The above canvas is "Red Devil," a discontinued Halloween design by Melissa Shirley. I started working on him last spring and just finished. This is a 5 inch diameter circle, painted on 18 count canvas. It presented a lot of challenges, such as how to stitch the leaves, deciding what the orange area around his feet was, how to differentiate the black boots from his black gloves, and how to stitch his horns so they stood out against the orange pumpkin in the wreath. Luckily I love challenges like this!
Of course every challenge you solve immediately causes more challenges. For example, I decided I would applique Ultrasuede on the leaves. I have a canvas I want to use a lot of applique on, so this was a practice run of a sort for me. Of course, then I had to decide how to create the veins, if I was going to ignore the oak leaves' shading, and what to do about Red Devil's trident which is on top of a leaf and a small pumpkin? Finally I decided to ignore the shading on the leaves, use a sharp needle to create the veins with stem stitches and to work the trident in tent stitch through the Ultrasuede leaf using that same sharp needle.
I also decided to make the circle a rectangle so I tent stitched a rectangular area as well as the blue painted background. Of course the join between the areas shows, so I had to create a second "twisted grapevine" style wreath outside the first wreath to hide the slight difference in color.
To make the gloves different than the boots, I choose different threads. The boots are all brick stitch in perle cotton while the gloves are also brick stitch using a blend of Wisper and Petite Silk Lame Braid. The gloves were lightly brushed after stitching to make them even fuzzier.
The orange area I decided was the lining of Red Devil's cloak.
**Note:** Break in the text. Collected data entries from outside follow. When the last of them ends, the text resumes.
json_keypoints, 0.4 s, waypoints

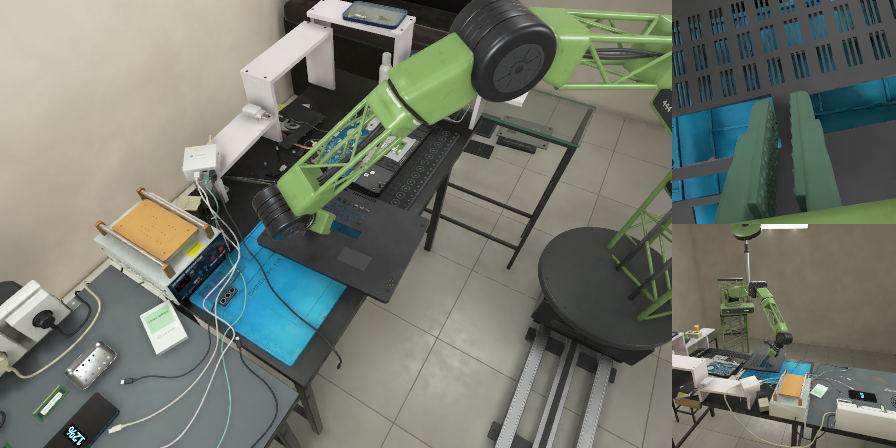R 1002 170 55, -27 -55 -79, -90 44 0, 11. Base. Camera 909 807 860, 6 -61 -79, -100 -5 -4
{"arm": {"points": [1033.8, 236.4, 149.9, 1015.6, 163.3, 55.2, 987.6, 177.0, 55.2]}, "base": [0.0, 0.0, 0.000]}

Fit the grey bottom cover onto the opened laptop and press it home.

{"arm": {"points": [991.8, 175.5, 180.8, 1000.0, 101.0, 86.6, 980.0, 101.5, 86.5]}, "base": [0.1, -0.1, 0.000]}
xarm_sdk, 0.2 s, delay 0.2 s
I had to use light coverage stitches there because his clothes were done with light coverage stitches or using only one ply of silk. The clothing had to be the same depth although I did make his cloak collar stand out with the use of couched metallic around bullions.
To make the large pumpkin stand out, I beaded it. The smaller pumpkins in the wreath were done in Double Stitch using beads for the second step so that they looked a bit like the big pumpkin but were not as prominent as the large one, which is the focal point of the design.
Bringing Red Devil to life has been a fun journey. Now to figure out how to finish him!